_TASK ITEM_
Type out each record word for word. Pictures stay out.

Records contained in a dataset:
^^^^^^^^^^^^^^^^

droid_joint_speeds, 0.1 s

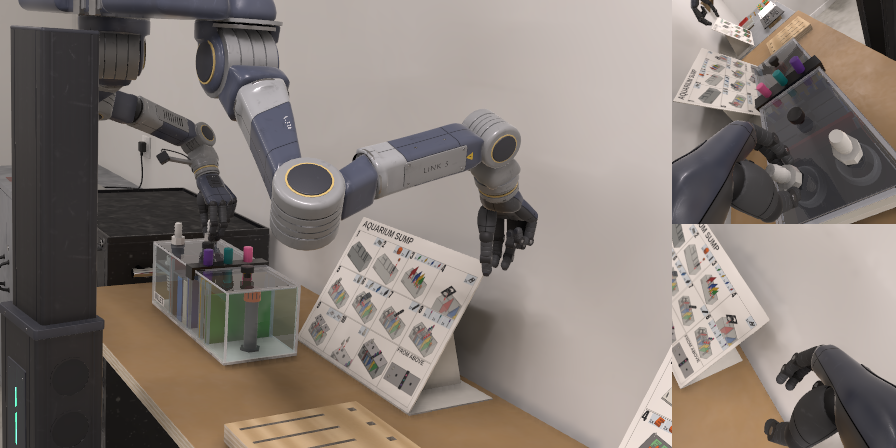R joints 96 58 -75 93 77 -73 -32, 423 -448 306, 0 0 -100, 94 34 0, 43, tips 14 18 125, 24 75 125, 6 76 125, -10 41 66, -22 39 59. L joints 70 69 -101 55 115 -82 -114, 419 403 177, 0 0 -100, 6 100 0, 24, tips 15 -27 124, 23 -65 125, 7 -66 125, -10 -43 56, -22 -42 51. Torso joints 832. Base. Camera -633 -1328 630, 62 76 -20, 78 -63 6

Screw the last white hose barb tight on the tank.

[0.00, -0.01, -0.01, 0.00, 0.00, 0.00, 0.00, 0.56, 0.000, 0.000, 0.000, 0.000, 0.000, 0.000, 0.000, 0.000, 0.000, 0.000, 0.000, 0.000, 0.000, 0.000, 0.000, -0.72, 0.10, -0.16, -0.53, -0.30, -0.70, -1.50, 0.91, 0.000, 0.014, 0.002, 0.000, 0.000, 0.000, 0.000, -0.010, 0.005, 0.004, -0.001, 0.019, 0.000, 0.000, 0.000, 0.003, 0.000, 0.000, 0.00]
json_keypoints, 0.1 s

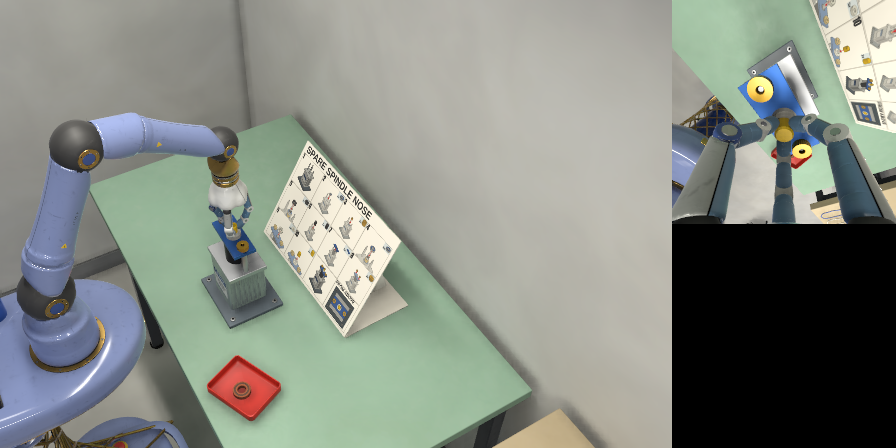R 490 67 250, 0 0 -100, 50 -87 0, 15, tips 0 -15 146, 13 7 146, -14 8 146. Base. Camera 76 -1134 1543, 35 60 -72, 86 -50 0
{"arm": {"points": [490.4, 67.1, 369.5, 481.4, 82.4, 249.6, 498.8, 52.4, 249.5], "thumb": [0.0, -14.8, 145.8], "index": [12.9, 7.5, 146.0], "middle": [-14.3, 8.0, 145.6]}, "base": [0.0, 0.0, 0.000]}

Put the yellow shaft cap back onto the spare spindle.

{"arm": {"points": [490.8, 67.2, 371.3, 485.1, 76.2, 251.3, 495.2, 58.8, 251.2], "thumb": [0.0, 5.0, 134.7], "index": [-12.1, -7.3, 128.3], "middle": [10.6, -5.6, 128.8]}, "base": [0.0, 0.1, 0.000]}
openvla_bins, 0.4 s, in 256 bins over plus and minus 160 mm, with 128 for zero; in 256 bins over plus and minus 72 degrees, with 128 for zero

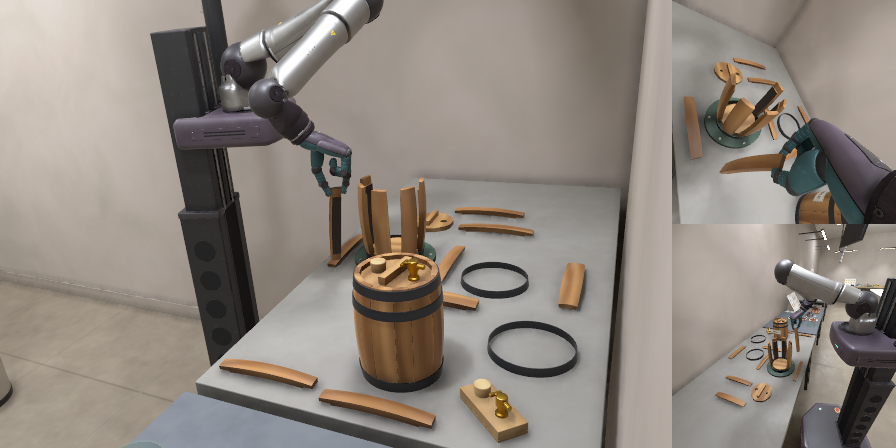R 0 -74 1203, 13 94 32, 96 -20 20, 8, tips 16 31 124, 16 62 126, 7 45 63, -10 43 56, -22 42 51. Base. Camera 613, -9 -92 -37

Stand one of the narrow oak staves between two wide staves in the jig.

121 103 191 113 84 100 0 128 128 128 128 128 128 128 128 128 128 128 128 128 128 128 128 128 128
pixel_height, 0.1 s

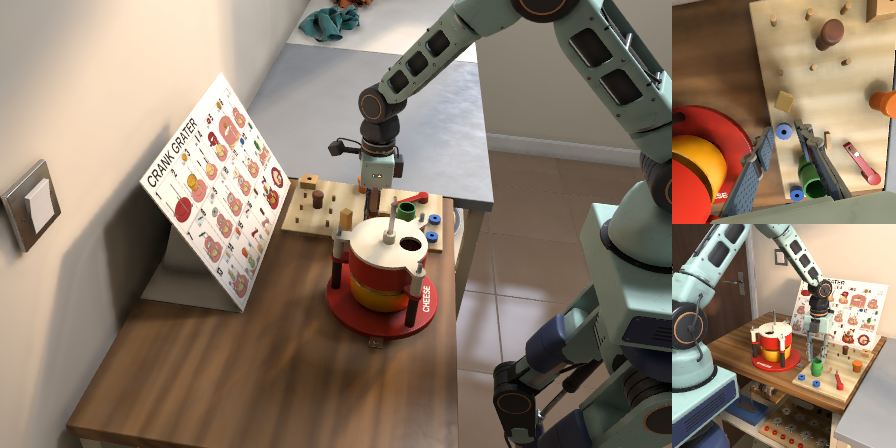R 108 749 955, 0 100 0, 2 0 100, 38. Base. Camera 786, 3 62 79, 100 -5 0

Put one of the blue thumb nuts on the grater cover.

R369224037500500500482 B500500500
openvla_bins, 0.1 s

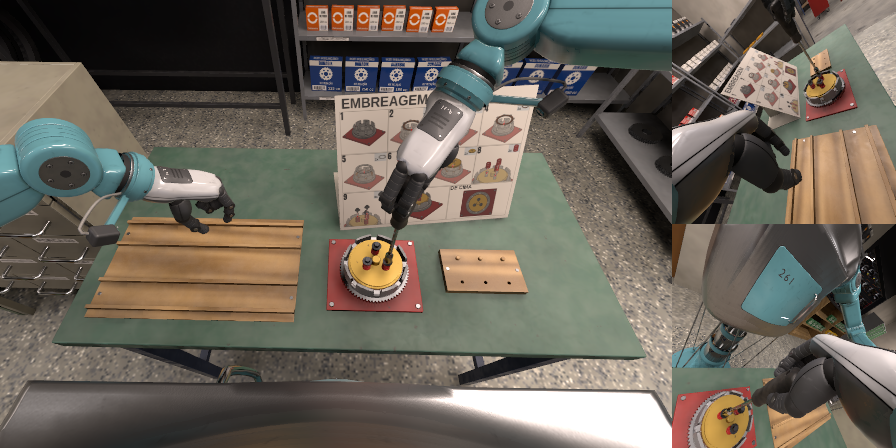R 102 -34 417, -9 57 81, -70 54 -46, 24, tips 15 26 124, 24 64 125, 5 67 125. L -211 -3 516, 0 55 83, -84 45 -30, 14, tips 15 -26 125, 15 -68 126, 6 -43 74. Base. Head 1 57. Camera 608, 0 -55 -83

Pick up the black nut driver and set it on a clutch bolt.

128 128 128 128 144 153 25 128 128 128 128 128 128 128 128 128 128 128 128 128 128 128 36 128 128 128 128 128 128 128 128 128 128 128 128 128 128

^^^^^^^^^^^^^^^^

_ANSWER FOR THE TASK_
droid_joint_speeds, 0.1 s

R joints 96 58 -75 93 77 -73 -32, 423 -448 306, 0 0 -100, 94 34 0, 43, tips 14 18 125, 24 75 125, 6 76 125, -10 41 66, -22 39 59. L joints 70 69 -101 55 115 -82 -114, 419 403 177, 0 0 -100, 6 100 0, 24, tips 15 -27 124, 23 -65 125, 7 -66 125, -10 -43 56, -22 -42 51. Torso joints 832. Base. Camera -633 -1328 630, 62 76 -20, 78 -63 6

Screw the last white hose barb tight on the tank.

[0.00, -0.01, -0.01, 0.00, 0.00, 0.00, 0.00, 0.56, 0.000, 0.000, 0.000, 0.000, 0.000, 0.000, 0.000, 0.000, 0.000, 0.000, 0.000, 0.000, 0.000, 0.000, 0.000, -0.72, 0.10, -0.16, -0.53, -0.30, -0.70, -1.50, 0.91, 0.000, 0.014, 0.002, 0.000, 0.000, 0.000, 0.000, -0.010, 0.005, 0.004, -0.001, 0.019, 0.000, 0.000, 0.000, 0.003, 0.000, 0.000, 0.00]
json_keypoints, 0.1 s

R 490 67 250, 0 0 -100, 50 -87 0, 15, tips 0 -15 146, 13 7 146, -14 8 146. Base. Camera 76 -1134 1543, 35 60 -72, 86 -50 0
{"arm": {"points": [490.4, 67.1, 369.5, 481.4, 82.4, 249.6, 498.8, 52.4, 249.5], "thumb": [0.0, -14.8, 145.8], "index": [12.9, 7.5, 146.0], "middle": [-14.3, 8.0, 145.6]}, "base": [0.0, 0.0, 0.000]}

Put the yellow shaft cap back onto the spare spindle.

{"arm": {"points": [490.8, 67.2, 371.3, 485.1, 76.2, 251.3, 495.2, 58.8, 251.2], "thumb": [0.0, 5.0, 134.7], "index": [-12.1, -7.3, 128.3], "middle": [10.6, -5.6, 128.8]}, "base": [0.0, 0.1, 0.000]}
openvla_bins, 0.4 s, in 256 bins over plus and minus 160 mm, with 128 for zero; in 256 bins over plus and minus 72 degrees, with 128 for zero

R 0 -74 1203, 13 94 32, 96 -20 20, 8, tips 16 31 124, 16 62 126, 7 45 63, -10 43 56, -22 42 51. Base. Camera 613, -9 -92 -37

Stand one of the narrow oak staves between two wide staves in the jig.

121 103 191 113 84 100 0 128 128 128 128 128 128 128 128 128 128 128 128 128 128 128 128 128 128
pixel_height, 0.1 s

R 108 749 955, 0 100 0, 2 0 100, 38. Base. Camera 786, 3 62 79, 100 -5 0

Put one of the blue thumb nuts on the grater cover.

R369224037500500500482 B500500500
openvla_bins, 0.1 s

R 102 -34 417, -9 57 81, -70 54 -46, 24, tips 15 26 124, 24 64 125, 5 67 125. L -211 -3 516, 0 55 83, -84 45 -30, 14, tips 15 -26 125, 15 -68 126, 6 -43 74. Base. Head 1 57. Camera 608, 0 -55 -83

Pick up the black nut driver and set it on a clutch bolt.

128 128 128 128 144 153 25 128 128 128 128 128 128 128 128 128 128 128 128 128 128 128 36 128 128 128 128 128 128 128 128 128 128 128 128 128 128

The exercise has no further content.